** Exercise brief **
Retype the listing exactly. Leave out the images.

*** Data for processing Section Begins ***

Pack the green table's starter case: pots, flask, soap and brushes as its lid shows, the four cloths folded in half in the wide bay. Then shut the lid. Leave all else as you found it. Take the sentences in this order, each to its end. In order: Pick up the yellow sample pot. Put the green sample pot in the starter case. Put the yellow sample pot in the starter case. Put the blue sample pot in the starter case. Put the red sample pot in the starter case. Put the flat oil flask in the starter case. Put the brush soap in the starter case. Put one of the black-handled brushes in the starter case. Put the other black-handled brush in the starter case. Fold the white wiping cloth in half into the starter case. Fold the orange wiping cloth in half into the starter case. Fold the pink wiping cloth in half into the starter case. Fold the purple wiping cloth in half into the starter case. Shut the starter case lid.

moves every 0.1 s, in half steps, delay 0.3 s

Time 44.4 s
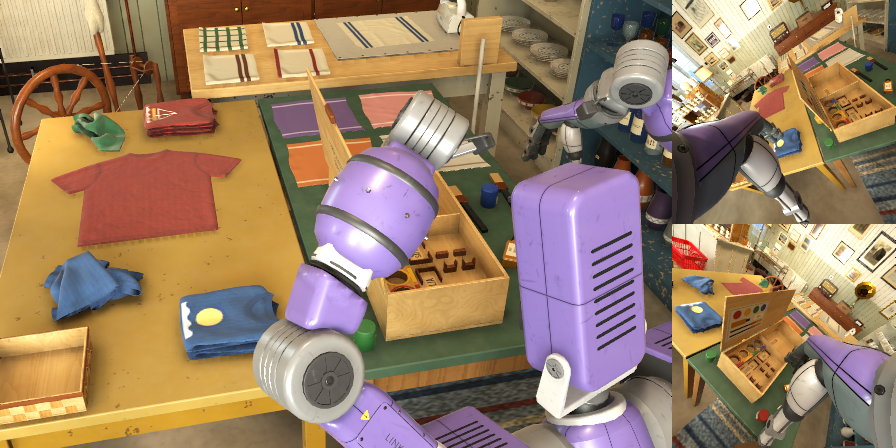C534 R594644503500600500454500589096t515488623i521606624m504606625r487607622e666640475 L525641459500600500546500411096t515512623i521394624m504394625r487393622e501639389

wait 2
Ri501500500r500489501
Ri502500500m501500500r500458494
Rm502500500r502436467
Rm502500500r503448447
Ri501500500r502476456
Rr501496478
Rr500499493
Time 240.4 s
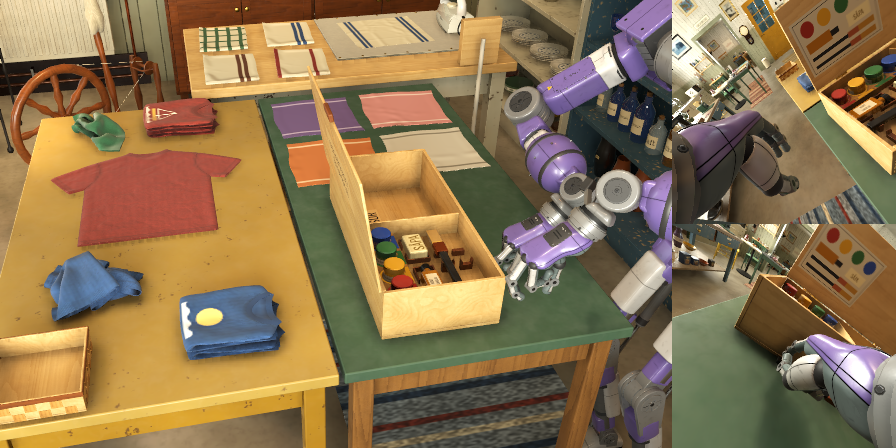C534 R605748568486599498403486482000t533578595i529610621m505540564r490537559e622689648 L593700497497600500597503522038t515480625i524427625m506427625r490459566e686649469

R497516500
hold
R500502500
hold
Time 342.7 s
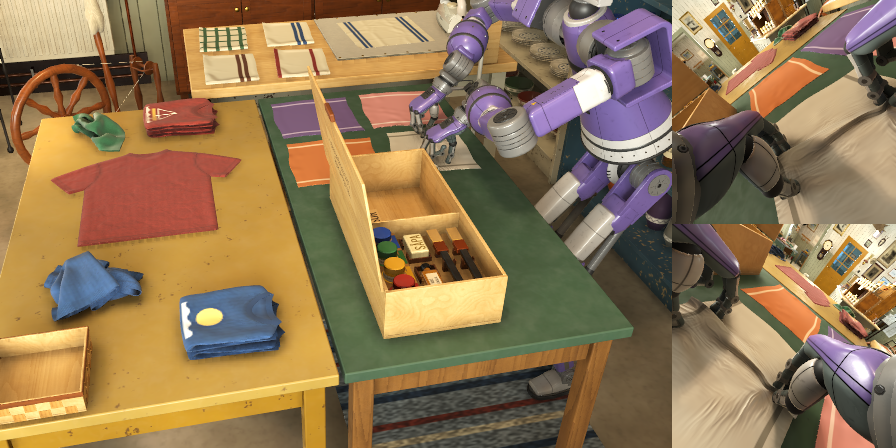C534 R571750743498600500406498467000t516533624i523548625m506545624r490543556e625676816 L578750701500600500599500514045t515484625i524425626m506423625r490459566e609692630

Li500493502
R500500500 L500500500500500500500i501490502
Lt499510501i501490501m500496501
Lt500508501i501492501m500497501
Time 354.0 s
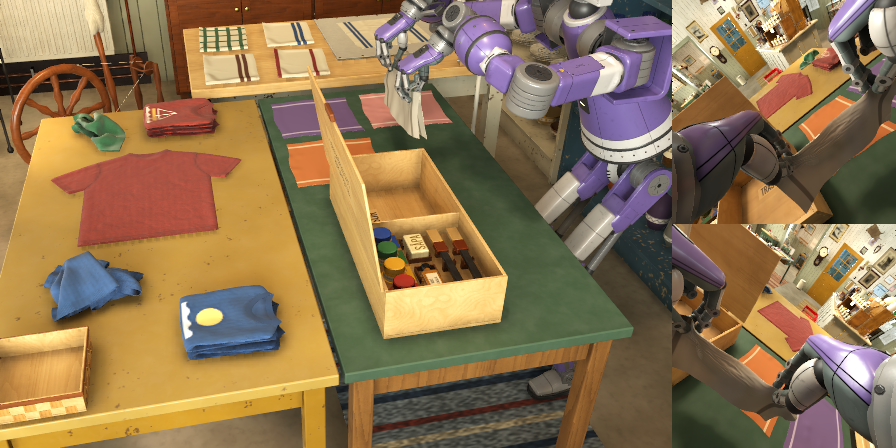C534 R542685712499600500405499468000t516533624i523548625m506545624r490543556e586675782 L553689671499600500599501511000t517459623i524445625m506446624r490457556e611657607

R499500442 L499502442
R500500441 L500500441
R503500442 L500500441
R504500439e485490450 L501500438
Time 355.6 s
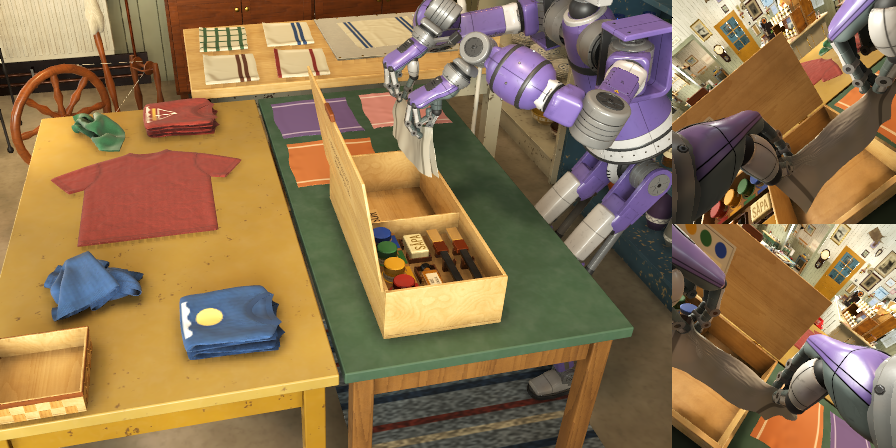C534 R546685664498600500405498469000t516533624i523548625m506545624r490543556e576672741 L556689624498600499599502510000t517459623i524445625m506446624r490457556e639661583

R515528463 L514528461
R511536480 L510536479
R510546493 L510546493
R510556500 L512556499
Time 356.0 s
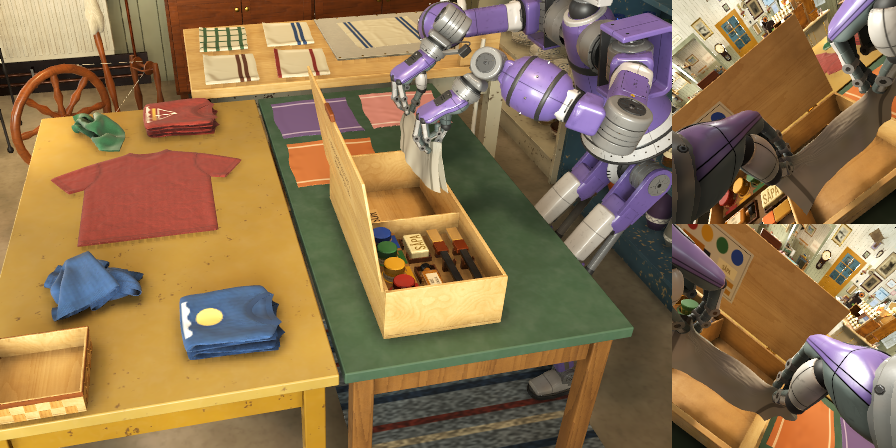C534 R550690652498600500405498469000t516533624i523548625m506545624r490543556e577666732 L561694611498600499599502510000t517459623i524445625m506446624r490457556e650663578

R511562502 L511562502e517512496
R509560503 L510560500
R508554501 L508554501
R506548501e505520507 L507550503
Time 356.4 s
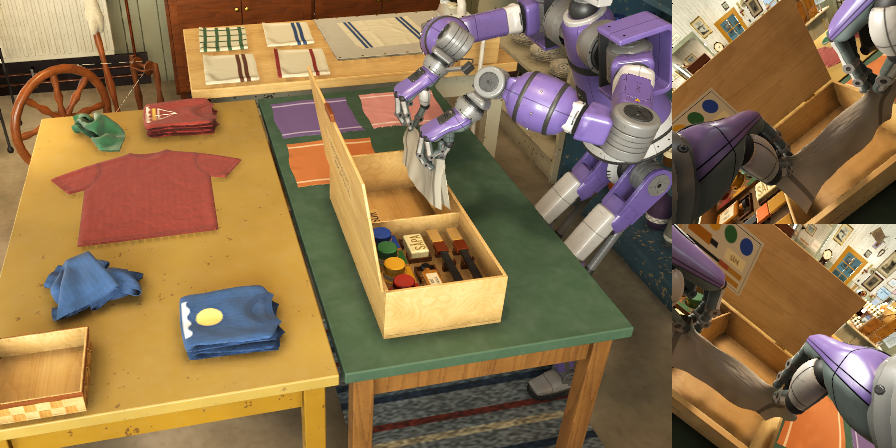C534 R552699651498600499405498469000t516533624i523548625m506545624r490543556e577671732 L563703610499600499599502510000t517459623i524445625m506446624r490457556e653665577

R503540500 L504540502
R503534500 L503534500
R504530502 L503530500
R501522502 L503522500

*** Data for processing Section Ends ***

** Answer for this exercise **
Pack the green table's starter case: pots, flask, soap and brushes as its lid shows, the four cloths folded in half in the wide bay. Then shut the lid. Leave all else as you found it. Take the sentences in this order, each to its end. In order: Pick up the yellow sample pot. Put the green sample pot in the starter case. Put the yellow sample pot in the starter case. Put the blue sample pot in the starter case. Put the red sample pot in the starter case. Put the flat oil flask in the starter case. Put the brush soap in the starter case. Put one of the black-handled brushes in the starter case. Put the other black-handled brush in the starter case. Fold the white wiping cloth in half into the starter case. Fold the orange wiping cloth in half into the starter case. Fold the pink wiping cloth in half into the starter case. Fold the purple wiping cloth in half into the starter case. Shut the starter case lid.

moves every 0.1 s, in half steps, delay 0.3 s

Time 44.4 s
C534 R594644503500600500454500589096t515488623i521606624m504606625r487607622e666640475 L525641459500600500546500411096t515512623i521394624m504394625r487393622e501639389

wait 2
Ri501500500r500489501
Ri502500500m501500500r500458494
Rm502500500r502436467
Rm502500500r503448447
Ri501500500r502476456
Rr501496478
Rr500499493
Time 240.4 s
C534 R605748568486599498403486482000t533578595i529610621m505540564r490537559e622689648 L593700497497600500597503522038t515480625i524427625m506427625r490459566e686649469

R497516500
hold
R500502500
hold
Time 342.7 s
C534 R571750743498600500406498467000t516533624i523548625m506545624r490543556e625676816 L578750701500600500599500514045t515484625i524425626m506423625r490459566e609692630

Li500493502
R500500500 L500500500500500500500i501490502
Lt499510501i501490501m500496501
Lt500508501i501492501m500497501
Time 354.0 s
C534 R542685712499600500405499468000t516533624i523548625m506545624r490543556e586675782 L553689671499600500599501511000t517459623i524445625m506446624r490457556e611657607

R499500442 L499502442
R500500441 L500500441
R503500442 L500500441
R504500439e485490450 L501500438
Time 355.6 s
C534 R546685664498600500405498469000t516533624i523548625m506545624r490543556e576672741 L556689624498600499599502510000t517459623i524445625m506446624r490457556e639661583

R515528463 L514528461
R511536480 L510536479
R510546493 L510546493
R510556500 L512556499
Time 356.0 s
C534 R550690652498600500405498469000t516533624i523548625m506545624r490543556e577666732 L561694611498600499599502510000t517459623i524445625m506446624r490457556e650663578

R511562502 L511562502e517512496
R509560503 L510560500
R508554501 L508554501
R506548501e505520507 L507550503
Time 356.4 s
C534 R552699651498600499405498469000t516533624i523548625m506545624r490543556e577671732 L563703610499600499599502510000t517459623i524445625m506446624r490457556e653665577

R503540500 L504540502
R503534500 L503534500
R504530502 L503530500
R501522502 L503522500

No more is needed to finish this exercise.